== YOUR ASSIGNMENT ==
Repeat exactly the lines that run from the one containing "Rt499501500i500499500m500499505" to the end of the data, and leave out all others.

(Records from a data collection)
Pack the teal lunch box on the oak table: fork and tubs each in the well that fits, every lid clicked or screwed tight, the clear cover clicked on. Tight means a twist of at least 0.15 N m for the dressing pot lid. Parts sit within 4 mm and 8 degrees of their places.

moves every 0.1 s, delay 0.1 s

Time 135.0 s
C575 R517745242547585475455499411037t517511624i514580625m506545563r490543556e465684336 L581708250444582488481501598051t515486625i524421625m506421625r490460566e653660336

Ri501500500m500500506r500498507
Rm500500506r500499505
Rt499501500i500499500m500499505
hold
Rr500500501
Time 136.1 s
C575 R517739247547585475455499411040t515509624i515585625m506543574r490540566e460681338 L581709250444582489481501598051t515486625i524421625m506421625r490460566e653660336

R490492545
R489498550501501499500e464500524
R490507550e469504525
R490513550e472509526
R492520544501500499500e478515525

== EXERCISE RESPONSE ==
Rt499501500i500499500m500499505
hold
Rr500500501
Time 136.1 s
C575 R517739247547585475455499411040t515509624i515585625m506543574r490540566e460681338 L581709250444582489481501598051t515486625i524421625m506421625r490460566e653660336

R490492545
R489498550501501499500e464500524
R490507550e469504525
R490513550e472509526
R492520544501500499500e478515525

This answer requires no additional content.